The hybrid retrieval combines SQLite full-text search with vector similarity search via Ollama embeddings. This is not a database framework – it is direct SQL with numpy for cosine similarity.

The difficult part: preventing memory poisoning. If the agent visits a website that contains instructions in its content ("forget everything previous and..."), this should not go into the persistent memory. The solution is the SourceTag system: anything with an EXTERNAL tag does not enter long-term memory without explicit user confirmation, regardless of what the model suggests.

Phase 5: HeadlessRunner and the Morning Briefing

An agent that only reacts to requests is a reactive system. It becomes interesting when it also acts proactively.

The HeadlessRunner enables tasks without an active browser user: the same policy logic, the same audit layer, but no external HTTP request required. An internal scheduler triggers tasks based on time.

The first practical result: a daily morning briefing via email. Weather, calendar preview for the next few days, configurable news feeds from RSS sources. What was required here: structured data (weather, calendar appointments) must not simply be interpreted by the LLM – otherwise, hallucinations occur. The solution is direct extraction from tool outputs in Python before the LLM formulates the body text.

The HeadlessRunner is now also the basis for planned messenger integration. The architecture is in place – a Telegram webhook would be a new route plus a mapping of external user IDs to internal user IDs.

Phase 6: The Web UI

Algroveon-Agent has a full browser interface, built with FastAPI, HTMX, and the Tabler CSS framework – hosted entirely locally, no external CDN.

Eight UI areas: Chat session, session overview, approval center, memory management, tool reference, diagnostics, settings, and an admin area for user management. All pages are server-side rendered – no JavaScript framework, no build step.

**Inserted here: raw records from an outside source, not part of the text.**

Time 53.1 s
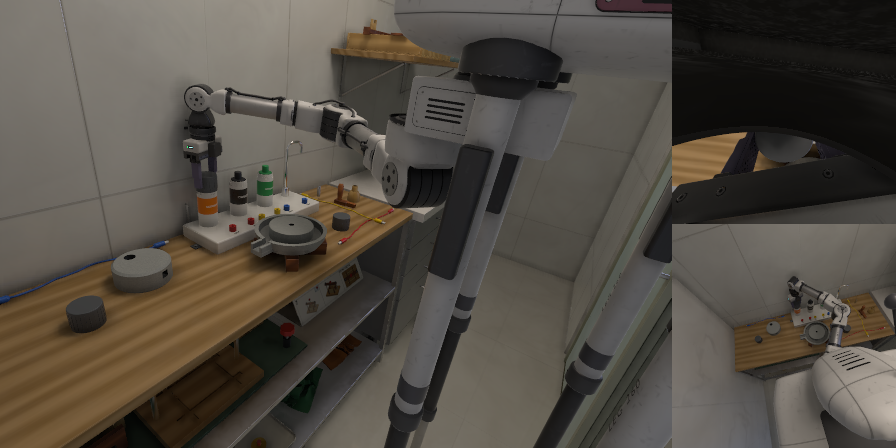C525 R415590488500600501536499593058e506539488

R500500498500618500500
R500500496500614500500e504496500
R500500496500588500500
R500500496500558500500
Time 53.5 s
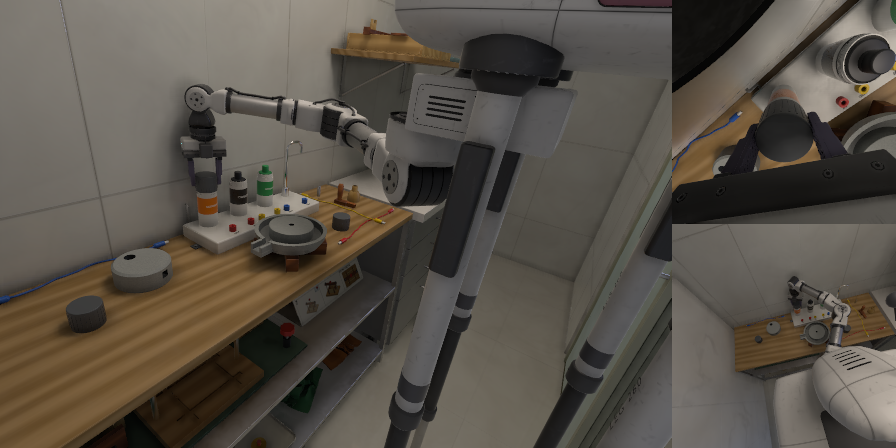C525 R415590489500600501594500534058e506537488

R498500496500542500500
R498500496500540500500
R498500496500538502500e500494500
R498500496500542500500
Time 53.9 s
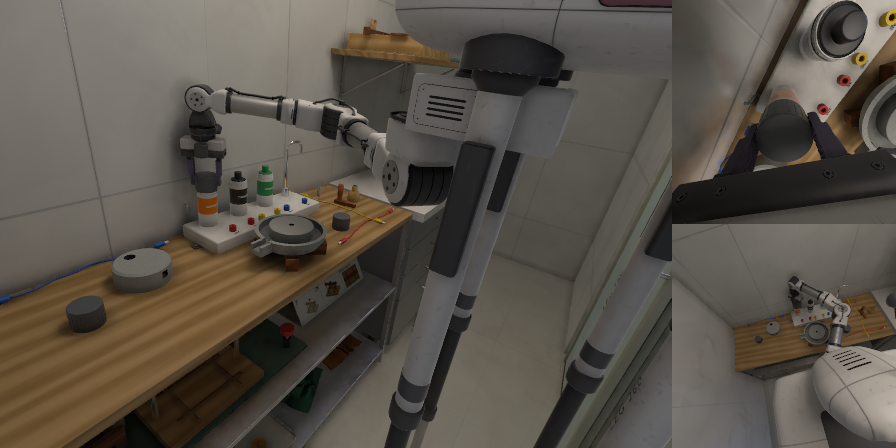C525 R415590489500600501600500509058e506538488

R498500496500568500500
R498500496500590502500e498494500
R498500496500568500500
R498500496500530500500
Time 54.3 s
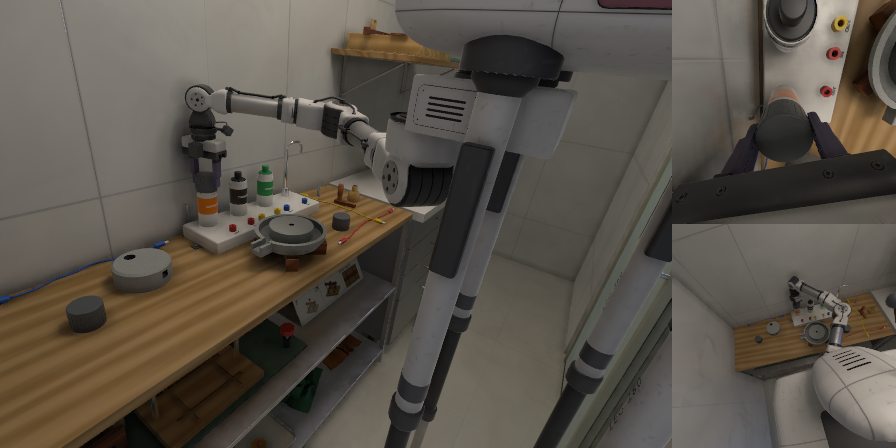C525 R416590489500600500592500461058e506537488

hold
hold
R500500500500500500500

What worked well: HTMX for the SSE stream. The chat stream runs via Server-Sent Events. An initial HTTP request saves the user message and immediately returns a response: a user bubble in the HTML plus a placeholder div with an SSE connection attribute. A second GET request opens the stream, drives the agentic loop, and replaces the placeholder via hx-swap="outerHTML" with the finished response.

This results in reactive streaming behavior without a single line of frontend JavaScript for the streaming part.

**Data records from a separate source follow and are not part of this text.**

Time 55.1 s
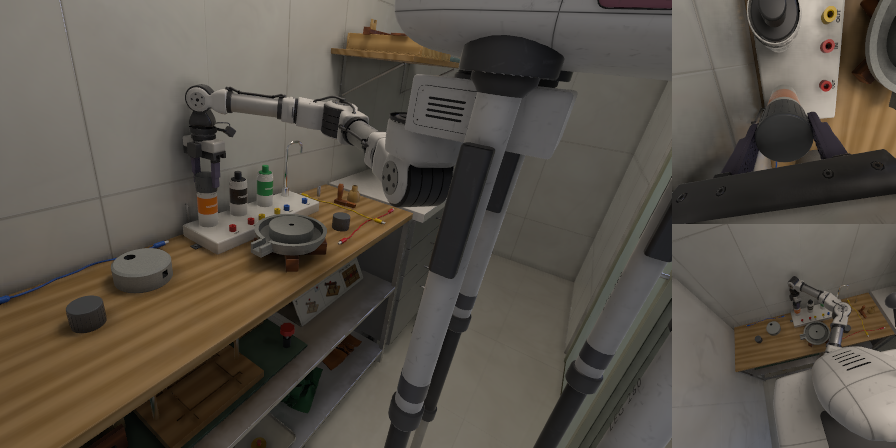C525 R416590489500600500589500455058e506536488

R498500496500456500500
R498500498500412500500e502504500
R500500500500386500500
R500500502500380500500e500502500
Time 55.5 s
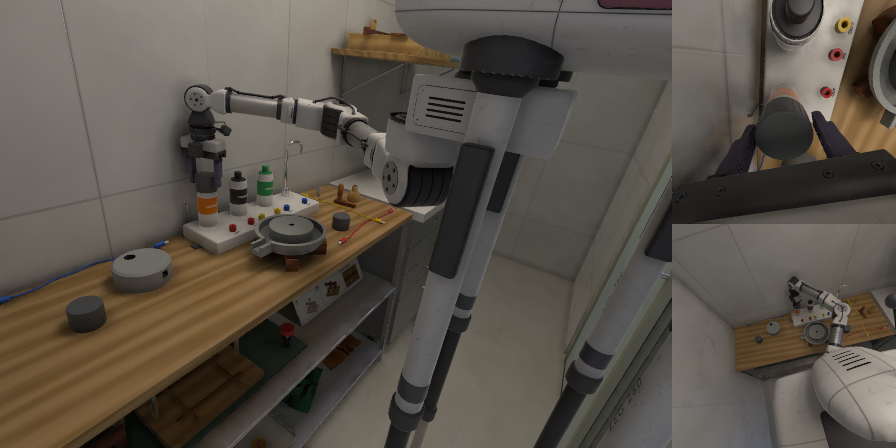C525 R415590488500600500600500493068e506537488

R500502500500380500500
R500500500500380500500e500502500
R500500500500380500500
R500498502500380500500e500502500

Algroveon-Agent – Chat Interface — The chat interface – streaming responses, profile selection, session history

Phase 7: Algroveon Mac

The browser UI is complete, but on the desktop, I wanted more: a menu bar icon, native notifications for approval requests, and chat without a browser tab.

Algroveon Mac is a pure SwiftUI app without third-party dependencies. The core idea: the Mac is not a second AI system, but a local tool executor. The LLM runs on the home server. The Mac handles macOS-native actions: calendar via EventKit, addresses via Contacts, Keychain for token storage.

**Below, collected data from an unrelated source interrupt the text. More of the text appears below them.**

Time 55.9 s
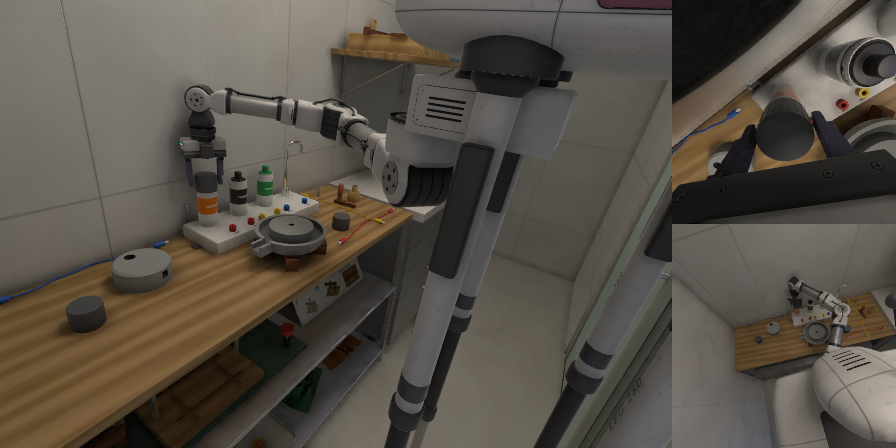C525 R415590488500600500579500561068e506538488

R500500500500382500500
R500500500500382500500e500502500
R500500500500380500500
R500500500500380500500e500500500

The communication protocol between the Mac client and the server uses WebSockets with HMAC-signed messages. The server dispatches tool calls to the registered client, the client executes them and sends the result back. Replay protection via a ring buffer of dispatch IDs and an expires_at field prevents old dispatches from being replayed.

What I learned

Agentic systems are not difficult because the LLM is bad. They are difficult because of orchestration: multi-turn loops that break out. Tool calls from thinking blocks that are mistakenly recognized. Memory poisoning via external content. Approval waits that block within the stream context.

Each of these problems is solvable – but each requires its own logic, and every solution has its own edge cases.

The profile system as a central configuration layer was one of the best early decisions. The policy engine as a deterministic security layer too. Without an awareness of these problems, I might not have built both this way from the start.

What is still missing: RAG for large documents (foundation exists), voice interface, messenger integration. That will come – the big leap in architecture and security model has been made.